The first important theorem we need to know is the \(p\)-adic Weierstrass preparation theorem, [ .

Theorem 4.8

Let \(c\) be a positive real number and \(f (x) = \sum a_n x^n\) be a power series with coefficients in \(K\) such that \( \lvert a_n \rvert c^n \to 0\) as \(n \to \infty \). Let \(N\) be the number defined by the conditions

\[ \lvert a_N \rvert c^N = \max \lvert a_n \rvert c^n = \| f(x)\| _c \quad \text{and} \quad \lvert a_n \rvert c^n {\lt} \lvert a_N \rvert c^N \text{ for all } n {\gt} N. \]

Then there exist a polynomial

\[ g(x) = b_0 + b_1x + \cdots + b_N x^N \]

of degree \(N\) and with coefficients in \(K\), and a power series

\[ h(x) = 1 + d_1 x + d_2 x^2 + \cdots \]

with coefficients in \(K\), satisfying:

\(f(x) = g(x) h(x)\);
\(\lvert b_N \rvert c^N = \max \lvert b_n \rvert c^n\), that is \(\| g (x) \| _c = \lvert b_N \rvert c^N\);
\(h(x) \in \mathcal{A}_c\), that is it is a restricted power series over \(K\) for parameter \(c\);
\(\lvert d_n \rvert c^n {\lt} 1\) for all \(n \geq 1\), so that \(\| h(x) - 1 \| _c {\lt} 1\); and
\(\| f(x) - g(x) \| _c {\lt} \| f(x)\| _c.\)

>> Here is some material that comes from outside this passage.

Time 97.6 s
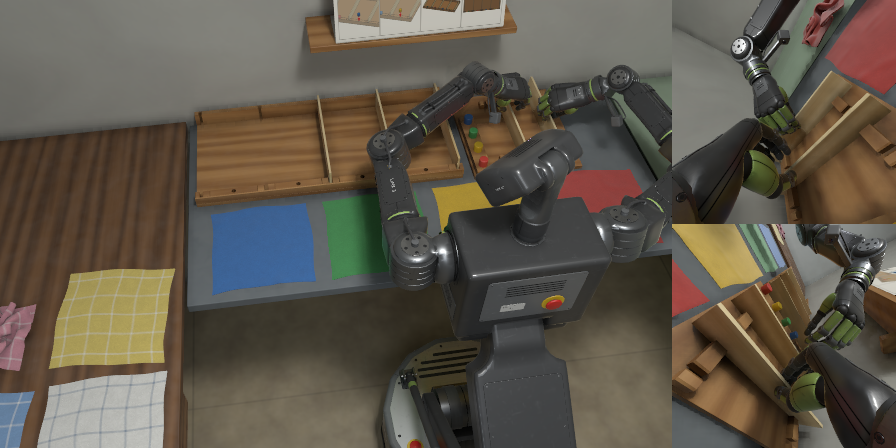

In particular, \(h(x)\) has no zeroes in \(\overline{B}(0,c)\).

To prove this we will need to give a string of lemmas that will all come together.

We begin by showing that the Tate algebra with parameter \(c\) is complete with respect to the Gauss norm of parameter \(c\), [ .

Lemma 4.9

\(\mathcal{A}_c\) is complete with respect to the Gauss norm \(\| \cdot \| _c\).

Proof ▶

We need to show a Cauchy sequence in \(\mathcal{A}_c\) converges with respect to the norm \(\| \cdot \| _c\). Therefore, consider a sequence of power series

\[ f_i(x) = a_{i,0} + a_{i,1}x + a_{i,2}x^2 + \cdots . \]

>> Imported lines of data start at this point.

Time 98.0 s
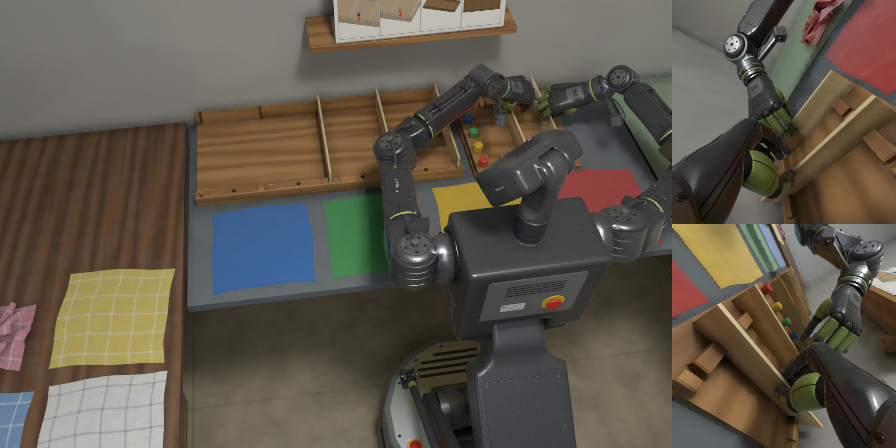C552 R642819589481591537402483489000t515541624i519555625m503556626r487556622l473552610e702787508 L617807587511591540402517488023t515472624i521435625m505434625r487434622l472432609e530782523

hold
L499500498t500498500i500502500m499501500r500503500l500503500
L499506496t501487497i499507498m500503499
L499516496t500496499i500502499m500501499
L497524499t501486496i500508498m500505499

Saying this sequence is Cauchy means

\[ \forall \; \varepsilon {\gt}0, \; \exists \; M \text{ such that } \forall \; i,j {\gt} M \text{ we have } \| f_i (x) - f_j (x) \| _c {\lt} \varepsilon . \]

Using the definition of the Gauss norm, this means that

\[ \max _{n} |a_{i,n}-a_{j,n} | c^n {\lt} \varepsilon \quad \forall \; i,j {\gt} M, \]

and certainly,

\[ |a_{i,n} - a_{j,n}| {\lt} \varepsilon c^{-n} \]

for each \(n\) whenever \(i,j {\gt} M.\) That is each of the sequences \((a_{i,n})_{i \in \mathbb {N}}\) forms a Cauchy sequence. Since \(K\) is complete, this means they are convergent. Now consider

\[ g(x) = a_0 + a_1 x + a_2 x^2 + \cdots \]

where \(a_n = \lim _{i \to \infty } a_{i,n}\). We want to show this is the limit of the \(f_n\) and is also in \(\mathcal{A}_c\).

For the first part, we know that if \(i,j {\gt} M\) we have

\[ |a_{i,n} - a_{j,n} | c^n {\lt} \varepsilon \]

and letting \(j \to \infty \) it follows that if \(i {\gt} M\)

\[ | a_{i,n} - a_n| c^n \leq \varepsilon . \]

Therefore, we have \(\forall \; i {\gt} M\)

\[ \| f_i (x) - g(x) \| _c = \max _n |a_{i,n} - a_n| c^n \leq \varepsilon \]

and so \(f_i(x) \to g(x)\) with respect to \(\| \cdot \| _c.\)

Finally, since \(f_i \in \mathcal{A}_c\), there exists \(N\) such that for all \(n {\gt} N\), \(|a_{i,n} | c^n \leq \varepsilon .\) Thus for all \(n {\gt} N\)

\[ | a_n |c^n = | a_n - a_{i,n} + a_{i,n}|c^n \leq \max \{ |a_n - a_{i,n}|c^n,|a_{i,n}|c^n\} \leq \varepsilon \]

and therefore \(|a_n|c^n \to 0\), which by definition means \(g(x) \in \mathcal{A}_c\). With this we conclude the proof.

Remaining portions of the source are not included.